Study S2 Mathematics Maths - Algebraic Fractions - Geniebook

Algebraic Fractions

In this chapter, we will be discussing the below-mentioned topics in detail:

  • Addition and Subtraction of Algebraic Fractions
    • Number in denominator
    • Variable in denominator

 

Equivalent Fractions

At the P3 level, we have already learnt about Equivalent Fractions.

 

What are Equivalent Fractions?

The value of the fraction remains unchanged if the numerator and denominator are multiplied by or divided by the same non-zero number or expression.

 

Addition And Subtraction Of Algebraic Fractions

Let’s understand this with the help of some examples:

 

Question 1: 

Solve  \(\begin{align*} \frac{1}{4} +  \frac {2}{3} \end{align*} \)

 

Solution: 

Firstly, we need to make the denominator the same.

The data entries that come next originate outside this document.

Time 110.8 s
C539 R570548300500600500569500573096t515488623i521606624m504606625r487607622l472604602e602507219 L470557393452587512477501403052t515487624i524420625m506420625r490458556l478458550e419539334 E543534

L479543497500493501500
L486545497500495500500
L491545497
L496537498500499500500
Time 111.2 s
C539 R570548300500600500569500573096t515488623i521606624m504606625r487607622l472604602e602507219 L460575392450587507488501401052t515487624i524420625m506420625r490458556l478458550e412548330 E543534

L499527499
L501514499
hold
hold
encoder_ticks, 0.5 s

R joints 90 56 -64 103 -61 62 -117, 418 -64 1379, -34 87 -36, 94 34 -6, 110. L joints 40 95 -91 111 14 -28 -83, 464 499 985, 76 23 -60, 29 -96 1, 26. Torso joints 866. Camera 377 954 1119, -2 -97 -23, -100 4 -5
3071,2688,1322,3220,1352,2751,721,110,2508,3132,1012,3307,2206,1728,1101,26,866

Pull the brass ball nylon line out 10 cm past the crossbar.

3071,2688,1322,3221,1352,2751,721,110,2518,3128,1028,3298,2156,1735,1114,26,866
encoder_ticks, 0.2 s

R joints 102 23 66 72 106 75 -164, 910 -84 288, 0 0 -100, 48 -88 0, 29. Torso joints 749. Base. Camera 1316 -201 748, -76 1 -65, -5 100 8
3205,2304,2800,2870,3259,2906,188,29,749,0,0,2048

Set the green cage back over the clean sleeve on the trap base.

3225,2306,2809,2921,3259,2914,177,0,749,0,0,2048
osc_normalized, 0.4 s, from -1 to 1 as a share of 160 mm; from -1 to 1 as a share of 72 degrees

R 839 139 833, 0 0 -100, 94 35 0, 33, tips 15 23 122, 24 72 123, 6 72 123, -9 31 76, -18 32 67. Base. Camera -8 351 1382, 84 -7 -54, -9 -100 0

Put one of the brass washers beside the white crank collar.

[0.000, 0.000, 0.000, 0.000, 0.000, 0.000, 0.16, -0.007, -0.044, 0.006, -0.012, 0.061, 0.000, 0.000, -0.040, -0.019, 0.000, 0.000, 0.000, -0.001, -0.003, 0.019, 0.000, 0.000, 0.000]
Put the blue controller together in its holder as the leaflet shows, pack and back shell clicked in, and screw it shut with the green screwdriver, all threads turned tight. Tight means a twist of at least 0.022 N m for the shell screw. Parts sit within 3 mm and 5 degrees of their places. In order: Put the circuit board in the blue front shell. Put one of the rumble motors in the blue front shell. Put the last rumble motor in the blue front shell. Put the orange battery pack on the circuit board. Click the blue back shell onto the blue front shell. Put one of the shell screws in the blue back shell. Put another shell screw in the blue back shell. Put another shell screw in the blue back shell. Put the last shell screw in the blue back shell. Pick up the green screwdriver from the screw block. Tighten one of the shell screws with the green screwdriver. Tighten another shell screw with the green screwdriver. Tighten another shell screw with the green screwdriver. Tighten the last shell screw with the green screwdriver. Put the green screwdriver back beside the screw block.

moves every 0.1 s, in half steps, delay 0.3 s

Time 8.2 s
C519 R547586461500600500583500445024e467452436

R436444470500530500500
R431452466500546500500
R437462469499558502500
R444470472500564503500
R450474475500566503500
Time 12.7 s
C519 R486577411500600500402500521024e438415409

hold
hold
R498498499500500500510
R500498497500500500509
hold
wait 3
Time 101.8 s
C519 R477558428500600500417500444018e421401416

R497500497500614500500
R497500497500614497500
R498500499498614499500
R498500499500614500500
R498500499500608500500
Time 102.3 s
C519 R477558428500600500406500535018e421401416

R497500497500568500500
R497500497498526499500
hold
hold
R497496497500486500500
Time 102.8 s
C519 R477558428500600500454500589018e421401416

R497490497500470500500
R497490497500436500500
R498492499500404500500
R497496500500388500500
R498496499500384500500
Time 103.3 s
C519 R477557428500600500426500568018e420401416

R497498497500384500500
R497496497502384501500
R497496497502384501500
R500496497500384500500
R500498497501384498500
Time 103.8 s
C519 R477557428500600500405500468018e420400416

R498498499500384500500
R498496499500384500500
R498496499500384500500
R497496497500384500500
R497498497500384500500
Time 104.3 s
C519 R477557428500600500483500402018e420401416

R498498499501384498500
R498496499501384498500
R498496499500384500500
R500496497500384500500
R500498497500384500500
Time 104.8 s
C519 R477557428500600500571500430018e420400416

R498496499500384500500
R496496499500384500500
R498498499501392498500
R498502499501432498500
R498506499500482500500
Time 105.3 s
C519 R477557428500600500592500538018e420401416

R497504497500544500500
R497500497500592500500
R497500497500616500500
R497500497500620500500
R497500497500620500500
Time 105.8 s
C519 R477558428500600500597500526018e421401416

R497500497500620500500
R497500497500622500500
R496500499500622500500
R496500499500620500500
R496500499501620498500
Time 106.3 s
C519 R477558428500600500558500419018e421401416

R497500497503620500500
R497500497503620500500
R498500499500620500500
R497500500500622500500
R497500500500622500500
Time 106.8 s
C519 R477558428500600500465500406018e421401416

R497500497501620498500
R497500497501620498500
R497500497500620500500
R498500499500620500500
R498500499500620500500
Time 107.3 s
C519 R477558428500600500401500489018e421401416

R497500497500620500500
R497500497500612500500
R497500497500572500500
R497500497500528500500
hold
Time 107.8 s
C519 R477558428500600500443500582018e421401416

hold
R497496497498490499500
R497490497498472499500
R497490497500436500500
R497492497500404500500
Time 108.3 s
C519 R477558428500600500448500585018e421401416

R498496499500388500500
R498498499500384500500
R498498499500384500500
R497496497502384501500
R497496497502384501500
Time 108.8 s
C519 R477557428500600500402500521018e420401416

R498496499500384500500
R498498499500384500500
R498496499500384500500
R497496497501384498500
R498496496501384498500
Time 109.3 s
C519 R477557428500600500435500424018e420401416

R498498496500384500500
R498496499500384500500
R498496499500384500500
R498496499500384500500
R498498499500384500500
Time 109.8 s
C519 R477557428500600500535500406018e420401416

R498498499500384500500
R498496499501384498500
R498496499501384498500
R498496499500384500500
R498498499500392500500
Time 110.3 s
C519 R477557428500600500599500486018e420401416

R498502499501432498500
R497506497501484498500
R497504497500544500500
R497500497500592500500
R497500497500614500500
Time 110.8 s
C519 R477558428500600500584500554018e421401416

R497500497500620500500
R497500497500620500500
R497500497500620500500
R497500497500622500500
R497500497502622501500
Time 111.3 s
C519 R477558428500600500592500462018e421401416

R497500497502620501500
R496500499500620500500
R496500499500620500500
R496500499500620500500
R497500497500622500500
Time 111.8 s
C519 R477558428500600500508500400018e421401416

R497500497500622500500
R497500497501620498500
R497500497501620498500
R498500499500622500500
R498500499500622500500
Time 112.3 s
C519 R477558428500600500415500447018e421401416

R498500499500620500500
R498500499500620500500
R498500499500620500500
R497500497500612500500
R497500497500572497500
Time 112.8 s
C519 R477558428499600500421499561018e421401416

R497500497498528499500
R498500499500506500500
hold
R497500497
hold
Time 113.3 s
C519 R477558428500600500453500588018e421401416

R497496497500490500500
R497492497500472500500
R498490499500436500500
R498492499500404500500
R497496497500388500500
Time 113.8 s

The lowest common multiple(LCM) of \(\begin{align*} 4 \end{align*}\) and \(\begin{align*} 3 \end{align*}\) is \(\begin{align*} 12 \end{align*}\)

So, multiply \(\begin{align*} 3 \end{align*}\) to the numerator and denominator of \(\begin{align*} \frac{1}{4} \end{align*}\) and multiply \(\begin{align*} 4 \end{align*}\) to the numerator and denominator of \(\begin{align*} \frac{2}{3} \end{align*}\).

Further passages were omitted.